Cocaïne : la loi du marché
Le 16 décembre 2025
L’Observatoire Français des tendances addictives vient de publier une étude très éclairante sur le marché des drogues illicites¹. Les deux économistes à l’origine de cette recherche, Sophie Massin et Christian Ben Lakhdar, estiment que le chiffre d’affaires global moyen est de 6,8 milliards d’euros en 2023, près de trois fois plus qu’en 2010, reposant principalement sur l’essor du marché des psychostimulants (cocaïne et stimulants de synthèse).
Nous avions alerté l’année passée sur la stratégie commerciale malheureusement très performante, et par nature non régulée, de l’économie de la cocaïne², dont l’OFDT mesurait l’accroissement de la diffusion et du niveau de consommation³. En 20 ans, le nombre d’expérimentateurs de la cocaïne a été multiplié par quatre.
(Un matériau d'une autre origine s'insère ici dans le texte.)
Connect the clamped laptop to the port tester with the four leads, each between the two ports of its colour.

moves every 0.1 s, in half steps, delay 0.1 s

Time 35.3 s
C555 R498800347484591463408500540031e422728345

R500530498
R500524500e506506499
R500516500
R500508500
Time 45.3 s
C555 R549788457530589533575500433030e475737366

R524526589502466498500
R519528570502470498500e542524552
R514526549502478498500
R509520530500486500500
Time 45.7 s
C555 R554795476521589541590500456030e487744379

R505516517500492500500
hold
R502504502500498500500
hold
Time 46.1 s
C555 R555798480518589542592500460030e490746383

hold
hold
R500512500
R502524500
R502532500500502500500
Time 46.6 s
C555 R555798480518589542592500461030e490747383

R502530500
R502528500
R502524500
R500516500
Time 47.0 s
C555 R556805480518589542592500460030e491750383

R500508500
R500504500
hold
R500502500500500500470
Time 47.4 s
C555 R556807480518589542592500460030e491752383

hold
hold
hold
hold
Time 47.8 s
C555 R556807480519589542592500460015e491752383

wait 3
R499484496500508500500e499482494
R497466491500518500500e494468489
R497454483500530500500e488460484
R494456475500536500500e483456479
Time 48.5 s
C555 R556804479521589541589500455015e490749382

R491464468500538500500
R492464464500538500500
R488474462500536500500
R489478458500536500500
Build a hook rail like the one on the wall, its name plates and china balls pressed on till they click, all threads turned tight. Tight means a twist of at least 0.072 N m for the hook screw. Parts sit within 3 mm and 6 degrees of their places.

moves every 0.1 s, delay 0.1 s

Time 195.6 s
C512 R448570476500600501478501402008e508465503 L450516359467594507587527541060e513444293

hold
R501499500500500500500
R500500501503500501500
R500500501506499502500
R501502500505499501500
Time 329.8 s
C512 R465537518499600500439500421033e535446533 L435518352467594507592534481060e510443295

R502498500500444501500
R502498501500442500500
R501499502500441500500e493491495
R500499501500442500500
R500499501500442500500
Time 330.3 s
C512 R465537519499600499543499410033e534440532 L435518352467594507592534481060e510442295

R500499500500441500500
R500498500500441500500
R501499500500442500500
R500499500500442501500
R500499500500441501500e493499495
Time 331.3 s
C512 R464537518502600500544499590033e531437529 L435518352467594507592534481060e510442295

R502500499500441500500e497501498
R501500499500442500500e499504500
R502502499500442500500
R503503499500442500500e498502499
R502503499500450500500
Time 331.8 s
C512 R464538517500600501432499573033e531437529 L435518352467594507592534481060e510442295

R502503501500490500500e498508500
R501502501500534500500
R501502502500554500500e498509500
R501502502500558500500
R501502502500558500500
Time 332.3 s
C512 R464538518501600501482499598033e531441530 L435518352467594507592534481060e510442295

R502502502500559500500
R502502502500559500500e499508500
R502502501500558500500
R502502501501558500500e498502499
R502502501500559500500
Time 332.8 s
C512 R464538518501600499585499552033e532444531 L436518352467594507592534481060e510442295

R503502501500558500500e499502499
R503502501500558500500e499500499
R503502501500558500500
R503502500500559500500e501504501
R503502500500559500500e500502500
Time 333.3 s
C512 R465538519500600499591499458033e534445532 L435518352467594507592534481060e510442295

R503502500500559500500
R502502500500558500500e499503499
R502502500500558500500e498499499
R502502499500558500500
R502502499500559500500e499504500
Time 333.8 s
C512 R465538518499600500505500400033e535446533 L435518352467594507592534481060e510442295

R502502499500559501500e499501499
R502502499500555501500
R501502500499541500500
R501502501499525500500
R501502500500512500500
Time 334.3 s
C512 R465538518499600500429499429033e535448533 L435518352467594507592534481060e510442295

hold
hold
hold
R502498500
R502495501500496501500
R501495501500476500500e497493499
L’étude économique de Massin et Ben Lakhdar vient utilement compléter les analyses, car elle évalue la taille respective des différents segments du marché illicite des drogues. Sur la période considérée, les principaux enseignements sont les suivants :
- Toutes les drogues ont connu une forte expansion (globalement +189% entre 2010 et 2023).
- Deux substances dominent le marché des stupéfiants en valeur : en 2023, cannabis et cocaïne génèrent à eux seuls près de 90 % du chiffre d’affaires total.
- Le marché de la cocaïne a dépassé en valeur le marché du cannabis : avec 3,1 milliards d’euros de chiffre d’affaires moyen estimé, le marché de la cocaïne dépasse celui du cannabis (2,7 milliards d’euros), malgré des volumes consommés très inférieurs (47 tonnes contre 397 tonnes pour le cannabis qui reste de très loin la drogue illicite la plus consommée).
- Le marché des autres psychostimulants est en forte croissance : depuis 2010, le marché de l’ecstasy/MDMA a progressé de +637 % et celui des amphétamines de +470 %.
Ces données spectaculaires, aussi bien sur la consommation que sur le poids économique des produits illicites, sont évidemment un indicateur, il ne peut pas en être autrement, de l’inefficacité des politiques menées dans le cadre de « la guerre à la drogue ». Cette « guerre » dure depuis 55 ans, sans dévier de sa course malgré l’absence de résultats probants. Les discours martiaux se succèdent, les opérations places nettes et autres opérations d’ampleur largement médiatisées s’intensifient, mais leurs très maigres effets devraient inciter à une réflexion sans a priori. Ce n’est pas le cas, et régulièrement les coups de menton et le discours moral et culpabilisateur à l’encontre des usagers constituent le seul viatique des responsables politiques surtout en période électorale.
Face à ces chiffres alarmants, alors que les narcos étendent leur emprise sur le marché français, il serait temps de réunir autour de la table l’ensemble des acteurs pour construire, sans dogmatisme, une politique associant répression sévère à l’égard des trafiquants, accompagnement des personnes addicts et prévention auprès des plus jeunes. Les professionnels de santé sont les premiers à constater les effets délétères des produits psychoactifs, mais ils savent par expérience la vacuité réductrice des effets de tribune.
Addictions France demande de longue date un débat citoyen sur la politique envers toutes les drogues. Elle est prête à y participer et a publié récemment ses propositions en juin 2025 : « Drogues et addictions : Quelle politique ? De la morale à l’efficacité »4. Nous réitèrerons cette proposition à l’occasion des prochianes élections, en espérant que les candidats, contrairement à leurs habitudes n’esquiveront pas le débat.